The plotting utilies also include binning functions for creating nice histograms. The get_bins function produces bins based on a binning function, of which three are provided:

  • linear_binning: Bins are spaced evenly from the lowest to the largest value of the data.
  • log_binning: Bins are log-spaced from the lowest to the largest value of the data, which is assumed to be positive.
  • normal_binning: Bins are distributed according to the distribution of the data, such there are more bins closer to the center of the data. This is useful if the data somewhat resembles a normal distribution, as the resolution will be the greatest where there is the most data.

It is also possible to provide custom binning functions.

get_bins provide both x and y coordinates, making it simple to use with argument unpacking:

import matplotlib.pyplot as plt
import numpy as np
from pelutils.ds.plots import get_bins, normal_binning

# Generate normally distributed data
x = np.random.randn(100)
# Plot distribution
plt.plot(*get_bins(x, binning_fn=normal_binning))

Finally, different smoothing functions are provided. The two most common are moving_avg and exponential_avg which smooth the data using a moving average and exponential smoothing, respectively.

The double_moving_avg is special in that the number of smoothed data points do not depend on the number of given data points but is instead based on a given number of samples, which allows the resulting smoothed curve to not by jagged as happens with the other smoothing functions. It also has two smoothness parameters, which allows a large degree of smoothness control.

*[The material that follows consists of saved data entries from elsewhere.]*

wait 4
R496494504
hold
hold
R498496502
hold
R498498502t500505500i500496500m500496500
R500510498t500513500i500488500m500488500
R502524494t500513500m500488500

Apart from smoothness parameters, all smoothness functions have the same call signature:

from pelutils.ds.plots import double_moving_avg

# Generate noisy data
n = 100
x = np.linspace(-1, 1, n)
y = np.random.randn(n)

# Plot data along with smoothed curve
plt.plot(*double_moving_avg(x, y))
# If x is not given, it is assumed to go from 0 to n-1 in steps of 1
plt.plot(*double_moving_avg(y))

Examples of all the plotting utilities are shown in the examples directory.

Supported platforms

Precompiled wheels are provided for most common platforms. Notably, they are not provided for 32-bit systems. If no wheel is provided, pip should attempt a source install. If all else fails, it is possible to install from source by pointing pip to Github directly:

pip install git+https://github.com/peleiden/pelutils.git@release#egg=pelutils

It is also possible to install from source using pip's --no-binary option.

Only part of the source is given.